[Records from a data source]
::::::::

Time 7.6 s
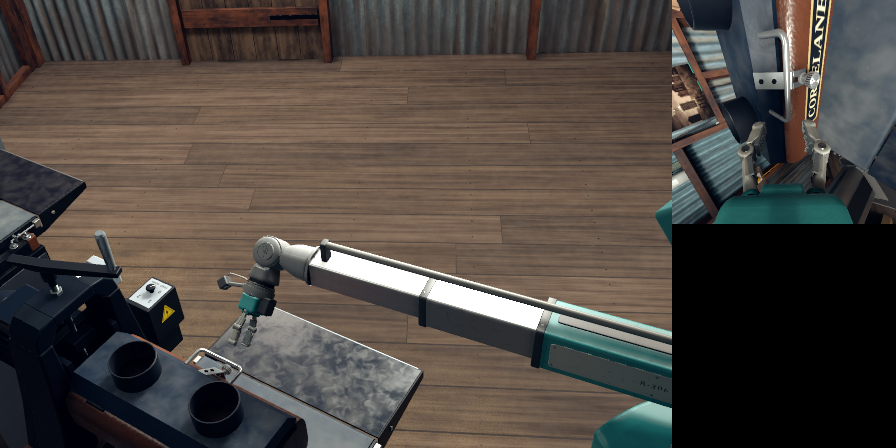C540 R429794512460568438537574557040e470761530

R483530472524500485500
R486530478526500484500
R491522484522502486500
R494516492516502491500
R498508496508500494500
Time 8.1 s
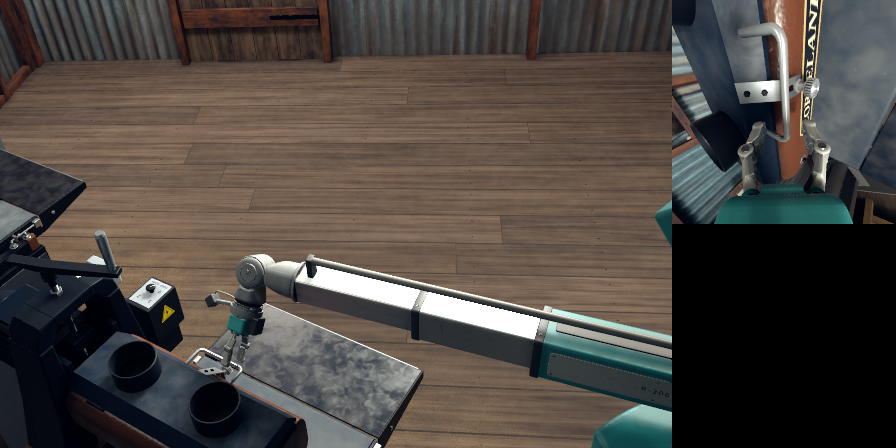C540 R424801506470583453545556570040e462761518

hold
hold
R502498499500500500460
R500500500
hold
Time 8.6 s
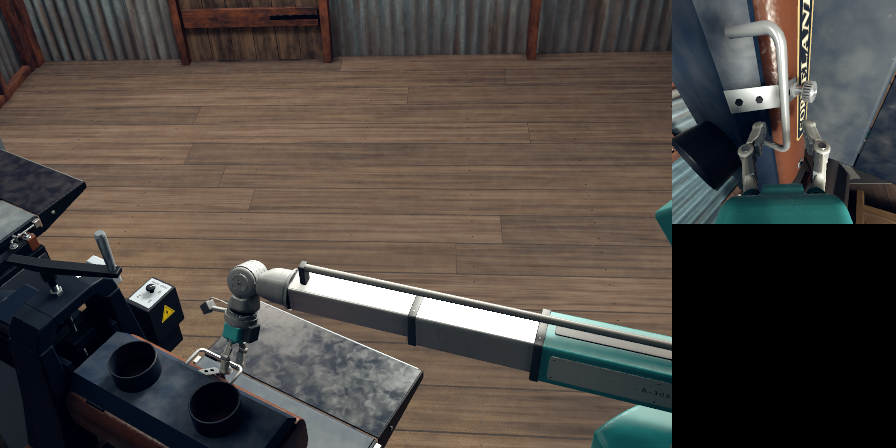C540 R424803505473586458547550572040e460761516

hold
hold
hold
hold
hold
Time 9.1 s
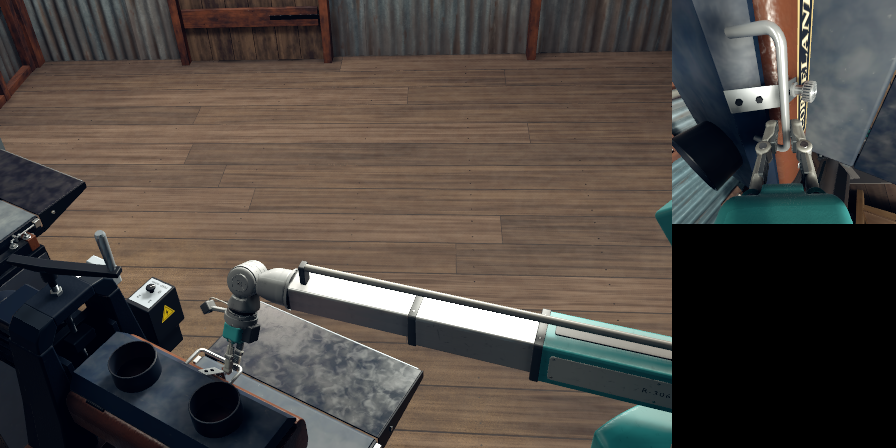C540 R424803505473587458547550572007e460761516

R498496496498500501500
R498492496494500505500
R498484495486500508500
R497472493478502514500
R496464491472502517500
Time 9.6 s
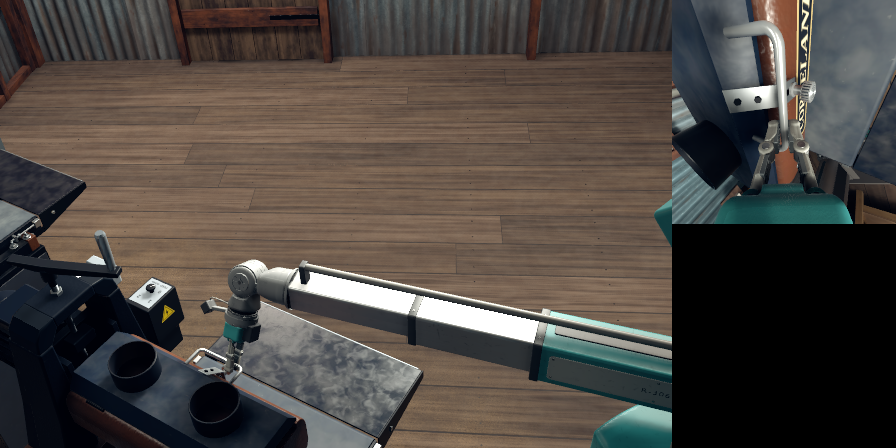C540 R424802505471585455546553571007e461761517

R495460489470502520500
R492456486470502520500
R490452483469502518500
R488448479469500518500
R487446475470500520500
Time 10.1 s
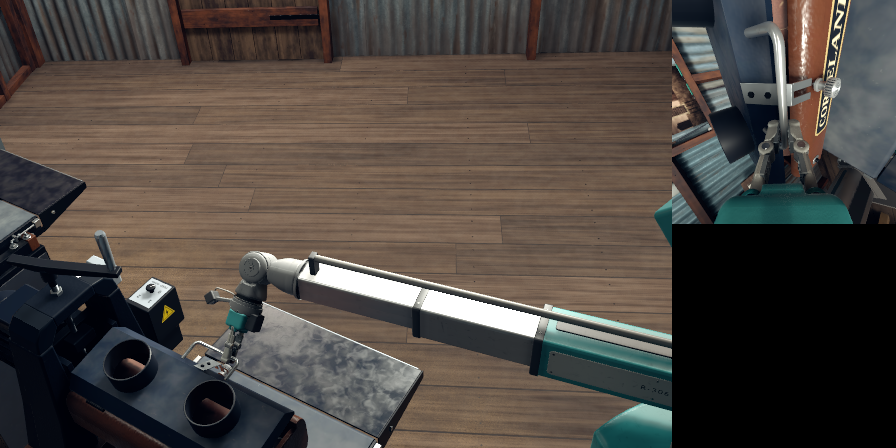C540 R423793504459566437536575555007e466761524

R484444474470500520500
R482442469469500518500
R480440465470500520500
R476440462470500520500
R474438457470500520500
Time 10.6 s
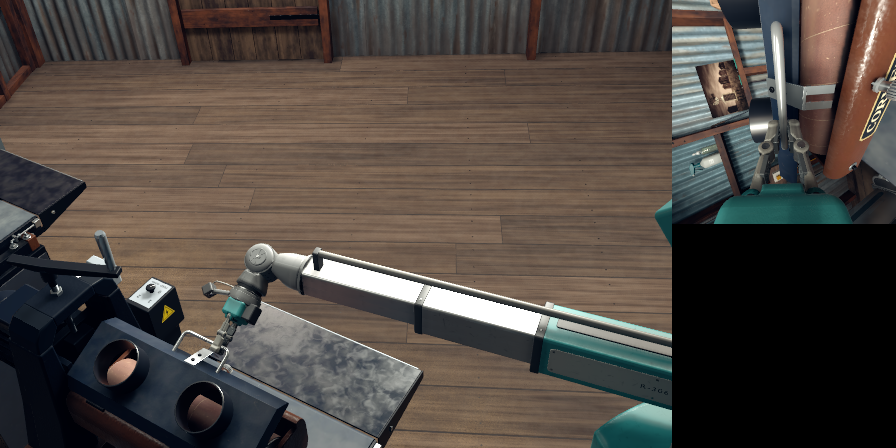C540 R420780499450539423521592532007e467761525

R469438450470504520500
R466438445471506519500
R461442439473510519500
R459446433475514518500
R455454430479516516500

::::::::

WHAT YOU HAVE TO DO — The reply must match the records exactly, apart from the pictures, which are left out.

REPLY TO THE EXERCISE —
Time 7.6 s
C540 R429794512460568438537574557040e470761530

R483530472524500485500
R486530478526500484500
R491522484522502486500
R494516492516502491500
R498508496508500494500
Time 8.1 s
C540 R424801506470583453545556570040e462761518

hold
hold
R502498499500500500460
R500500500
hold
Time 8.6 s
C540 R424803505473586458547550572040e460761516

hold
hold
hold
hold
hold
Time 9.1 s
C540 R424803505473587458547550572007e460761516

R498496496498500501500
R498492496494500505500
R498484495486500508500
R497472493478502514500
R496464491472502517500
Time 9.6 s
C540 R424802505471585455546553571007e461761517

R495460489470502520500
R492456486470502520500
R490452483469502518500
R488448479469500518500
R487446475470500520500
Time 10.1 s
C540 R423793504459566437536575555007e466761524

R484444474470500520500
R482442469469500518500
R480440465470500520500
R476440462470500520500
R474438457470500520500
Time 10.6 s
C540 R420780499450539423521592532007e467761525

R469438450470504520500
R466438445471506519500
R461442439473510519500
R459446433475514518500
R455454430479516516500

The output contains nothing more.